This page is meant as a template for writing a KIP. To create a KIP choose Tools->Copy on this page and modify with your content and replace the heading with the next KIP number and a description of your issue. Replace anything in italics with your own description.
Status
Current state: "Adopted"
Discussion thread: here
Vote thread: here
JIRA: here
Please keep the discussion on the mailing list rather than commenting on the wiki (wiki discussions get unwieldy fast).
Motivation
Log recovery is a process when a broker start up, if it has previous unclean shutdown, it'll be triggered to make sure the log is in a good state and not get corrupted.
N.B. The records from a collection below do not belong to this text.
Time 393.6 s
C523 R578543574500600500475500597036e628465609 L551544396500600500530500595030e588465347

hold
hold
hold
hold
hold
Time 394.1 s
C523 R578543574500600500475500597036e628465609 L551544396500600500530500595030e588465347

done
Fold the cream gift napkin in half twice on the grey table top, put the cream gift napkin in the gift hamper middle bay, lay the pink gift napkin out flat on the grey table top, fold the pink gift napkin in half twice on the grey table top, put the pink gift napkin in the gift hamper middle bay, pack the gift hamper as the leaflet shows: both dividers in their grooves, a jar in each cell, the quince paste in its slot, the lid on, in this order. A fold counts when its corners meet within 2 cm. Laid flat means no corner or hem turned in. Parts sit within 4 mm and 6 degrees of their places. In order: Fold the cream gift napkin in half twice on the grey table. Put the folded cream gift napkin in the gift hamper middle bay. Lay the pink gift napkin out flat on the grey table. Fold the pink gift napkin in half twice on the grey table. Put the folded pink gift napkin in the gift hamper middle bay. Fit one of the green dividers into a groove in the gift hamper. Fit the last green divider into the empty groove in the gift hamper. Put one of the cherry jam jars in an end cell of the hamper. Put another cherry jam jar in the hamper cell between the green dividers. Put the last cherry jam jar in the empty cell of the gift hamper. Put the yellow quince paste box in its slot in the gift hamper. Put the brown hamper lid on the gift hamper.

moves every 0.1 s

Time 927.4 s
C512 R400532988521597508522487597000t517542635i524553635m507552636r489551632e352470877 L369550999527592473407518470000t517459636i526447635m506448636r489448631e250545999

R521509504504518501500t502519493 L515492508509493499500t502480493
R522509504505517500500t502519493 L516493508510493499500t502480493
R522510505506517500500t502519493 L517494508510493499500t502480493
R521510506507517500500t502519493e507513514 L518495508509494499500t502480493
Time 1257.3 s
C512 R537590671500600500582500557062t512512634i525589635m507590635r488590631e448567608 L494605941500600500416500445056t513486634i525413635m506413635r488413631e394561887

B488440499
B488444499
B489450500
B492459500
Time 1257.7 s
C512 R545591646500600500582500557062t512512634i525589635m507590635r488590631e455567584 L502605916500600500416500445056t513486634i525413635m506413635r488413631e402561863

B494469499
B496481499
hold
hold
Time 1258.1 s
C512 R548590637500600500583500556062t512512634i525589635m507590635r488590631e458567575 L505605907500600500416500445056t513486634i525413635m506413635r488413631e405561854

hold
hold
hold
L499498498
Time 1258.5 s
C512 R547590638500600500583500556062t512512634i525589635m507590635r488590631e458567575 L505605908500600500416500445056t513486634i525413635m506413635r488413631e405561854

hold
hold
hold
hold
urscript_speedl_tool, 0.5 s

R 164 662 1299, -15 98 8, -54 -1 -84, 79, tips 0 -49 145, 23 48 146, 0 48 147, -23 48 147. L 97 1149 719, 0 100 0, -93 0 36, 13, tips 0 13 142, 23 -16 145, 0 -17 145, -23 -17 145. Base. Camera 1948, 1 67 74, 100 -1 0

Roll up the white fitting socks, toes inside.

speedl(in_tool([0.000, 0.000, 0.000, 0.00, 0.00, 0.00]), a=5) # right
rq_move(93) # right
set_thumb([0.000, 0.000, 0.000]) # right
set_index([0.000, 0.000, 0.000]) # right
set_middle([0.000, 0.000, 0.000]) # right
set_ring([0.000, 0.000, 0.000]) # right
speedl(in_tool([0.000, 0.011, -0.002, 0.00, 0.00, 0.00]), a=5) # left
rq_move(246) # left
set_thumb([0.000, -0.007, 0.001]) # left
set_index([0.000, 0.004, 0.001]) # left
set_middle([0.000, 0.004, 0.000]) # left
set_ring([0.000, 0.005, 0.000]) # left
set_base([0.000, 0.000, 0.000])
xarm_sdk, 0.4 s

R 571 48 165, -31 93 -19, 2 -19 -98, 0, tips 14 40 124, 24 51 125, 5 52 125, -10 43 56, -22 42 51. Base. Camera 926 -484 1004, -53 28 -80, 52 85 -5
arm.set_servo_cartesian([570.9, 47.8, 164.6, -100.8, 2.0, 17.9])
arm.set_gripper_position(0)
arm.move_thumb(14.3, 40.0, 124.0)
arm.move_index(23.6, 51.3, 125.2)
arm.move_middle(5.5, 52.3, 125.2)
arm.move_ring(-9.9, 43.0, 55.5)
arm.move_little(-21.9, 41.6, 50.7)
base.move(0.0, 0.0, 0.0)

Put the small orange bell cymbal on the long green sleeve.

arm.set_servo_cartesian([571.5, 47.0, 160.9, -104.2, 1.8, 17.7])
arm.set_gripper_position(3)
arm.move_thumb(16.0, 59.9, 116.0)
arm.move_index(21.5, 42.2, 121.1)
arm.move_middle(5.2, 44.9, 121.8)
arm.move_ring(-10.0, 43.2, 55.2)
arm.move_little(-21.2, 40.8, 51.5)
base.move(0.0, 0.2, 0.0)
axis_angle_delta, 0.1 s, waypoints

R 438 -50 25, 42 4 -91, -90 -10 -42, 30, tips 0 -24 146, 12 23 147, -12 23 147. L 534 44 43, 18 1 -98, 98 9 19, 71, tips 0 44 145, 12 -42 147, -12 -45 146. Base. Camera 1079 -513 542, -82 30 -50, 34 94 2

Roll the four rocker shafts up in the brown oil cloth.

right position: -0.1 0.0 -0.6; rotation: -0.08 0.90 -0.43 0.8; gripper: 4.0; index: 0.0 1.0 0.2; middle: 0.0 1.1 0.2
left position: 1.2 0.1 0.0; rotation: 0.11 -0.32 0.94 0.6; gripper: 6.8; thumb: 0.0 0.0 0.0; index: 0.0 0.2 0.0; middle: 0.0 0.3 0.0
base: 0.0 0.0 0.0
The process of log recovery is as below (producer snapshot and other steps are skipped here):
- iterate all dirs in "log.dirs" config one by one
- find out the topic partition log folder under the dir
- Iterate all the topic partition log folders and add them as jobs to thread pool with the "num.recovery.threads.per.data.dir" config number of threads
- load all the segments under log folder, suppose there are 10 segments
- filter out the segments after "recovery checkpoint", suppose there are 5 segments needed to be recovered
- recover the 5 segments, one by one
- iterate all the record batches inside the segment
- validate all the batches
- rebuilt the indexes.
As we can imagine, if the broker stores a lot of logs, the log recovery process might take hours or days for the log recovery.
So far, we have no way to know the log recovery progress. All we can do is check the broker log and know it is busy on doing recovery. In this KIP, we're going to expose a RemainingLogsToRecover
metric for each log.dir and RemainingSegmentsToRecover
metric for each recovery thread, to allow the admin have a way to monitor the progress of log recovery.
Public Interfaces
Full Name | Type | Description |
---|---|---|
kafka.log:type=LogManager,name=remainingLogsToRecover ,dir=([-._\/\w\d\s]+) note: The dir format is the valid directory path string for OS(and valid for JAVA). Since the rule is different from each OS, here is just a simple example format. | 32-bit gauge | The remaining logs number for each log.dir to be recovered |
kafka.log:type=LogManager,name=remainingSegmentsToRecover,dir=([-._\/\w\d\s]+),threadNum=([0-9]+) note: The dir format is the valid directory path string for OS(and valid for JAVA). Since the rule is different from each OS, here is just a simple example format. | 32-bit gauge | The remaining segments for the current log assigned to the recovery thread. |
Proposed Changes
The proposal is to propose 2 metrics:
1. RemainingLogsToRecover
: It's to show the remaining logs number for each log.dir to be recovered. The total number of logs to be recovered will be summed in step (1.b) described in "motivation" section. When each log completes the recovery for all the segments under the log, the RemainingLogsToRecover
will be decremented, and in the end, it'll be 0. When broker is not under log recovery state, the metric will be removed.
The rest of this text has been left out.